Tarbosaurus Fossils

Thursday, August 19, 2010




Despite the predatory power wielded by tyrannosaurs, they could be quite delicate with their jaws when they wanted to. Although often cast as indiscriminate bonecrushers, tyrannosaurs could be quite judicious with their bites.

Scientists recently found bite marks on the nearly complete skeleton of a large hadrosaur (right) excavated from the Gobi Desert that were likely punctures and scratches likely made by the eastern cousin of Tyrannosaurus called Tarbosaurus (above). In a bit of fossil forensics, paleontologists David Hone of the Institute of Vertebrate Palaeontology and Palaeoanthropology in Beijing and Mahito Watabe Hayashibara Museum of Natural Sciences in Okayama, Japan determined that the hadrosaur was dead and mostly buried when the Tarbosaurus happened upon it, with just a few parts of its body sticking up above ground.

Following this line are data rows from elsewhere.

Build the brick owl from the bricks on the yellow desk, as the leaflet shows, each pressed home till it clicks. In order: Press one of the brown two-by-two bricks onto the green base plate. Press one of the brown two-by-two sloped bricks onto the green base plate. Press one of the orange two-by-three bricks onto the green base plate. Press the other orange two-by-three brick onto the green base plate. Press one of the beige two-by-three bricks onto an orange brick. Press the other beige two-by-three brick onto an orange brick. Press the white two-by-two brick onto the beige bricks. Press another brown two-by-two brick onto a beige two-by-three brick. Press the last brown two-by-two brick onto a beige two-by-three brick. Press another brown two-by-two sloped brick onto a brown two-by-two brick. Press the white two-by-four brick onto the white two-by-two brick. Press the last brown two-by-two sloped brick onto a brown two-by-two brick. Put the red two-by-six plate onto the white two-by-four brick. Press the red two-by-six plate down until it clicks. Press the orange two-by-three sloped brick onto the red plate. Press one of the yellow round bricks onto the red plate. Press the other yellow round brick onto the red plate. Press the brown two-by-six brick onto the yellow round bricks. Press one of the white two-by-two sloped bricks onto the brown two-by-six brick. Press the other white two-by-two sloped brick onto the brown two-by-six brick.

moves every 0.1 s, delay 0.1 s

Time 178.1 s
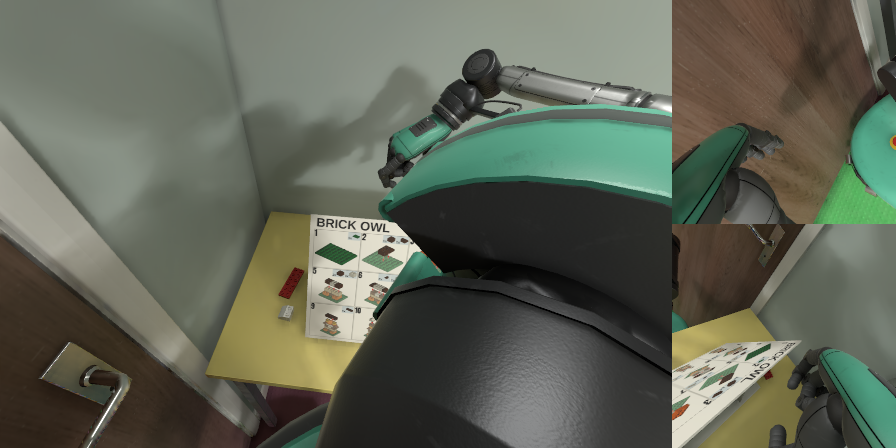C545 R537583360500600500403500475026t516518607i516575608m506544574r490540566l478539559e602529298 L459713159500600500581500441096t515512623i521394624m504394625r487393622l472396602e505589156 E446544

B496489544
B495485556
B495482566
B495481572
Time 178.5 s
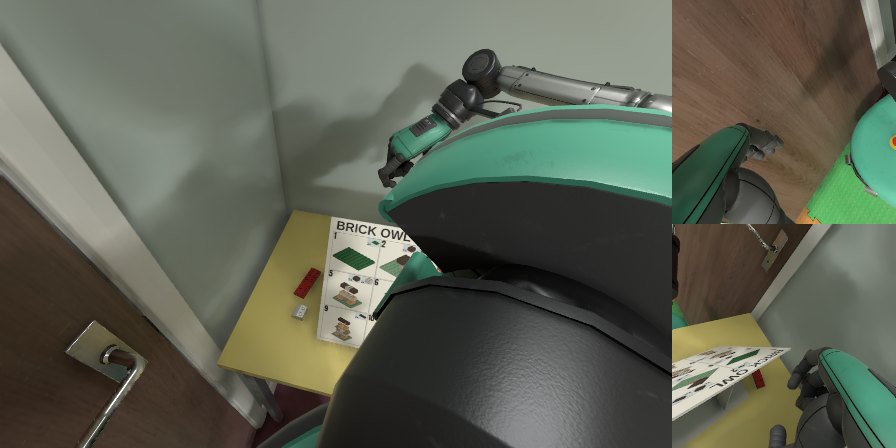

Rather than chomp through the protruding limb bones and bolting them down, however, the Tarbosaurus used several different bite angles to strip the remaining muscle off the left arm of the hadrosaur, leaving behind a series of scratches and pits. The results appear June 29 in the journal Acta Palaeontologica Polonica.

Images: 1) Tarbosaurus/Matt van Rooijen. 2) Close-up of bite marks on the on distal end of hadrosaur bone from the Maastrichtian Bugin Tsav locality in Mongolia. Black arrows indicate deep gouges that penetrate the cortex on the end of the bone. White arrows indicate deep puncture marks on the surface of the bone. /David W. E. Hone.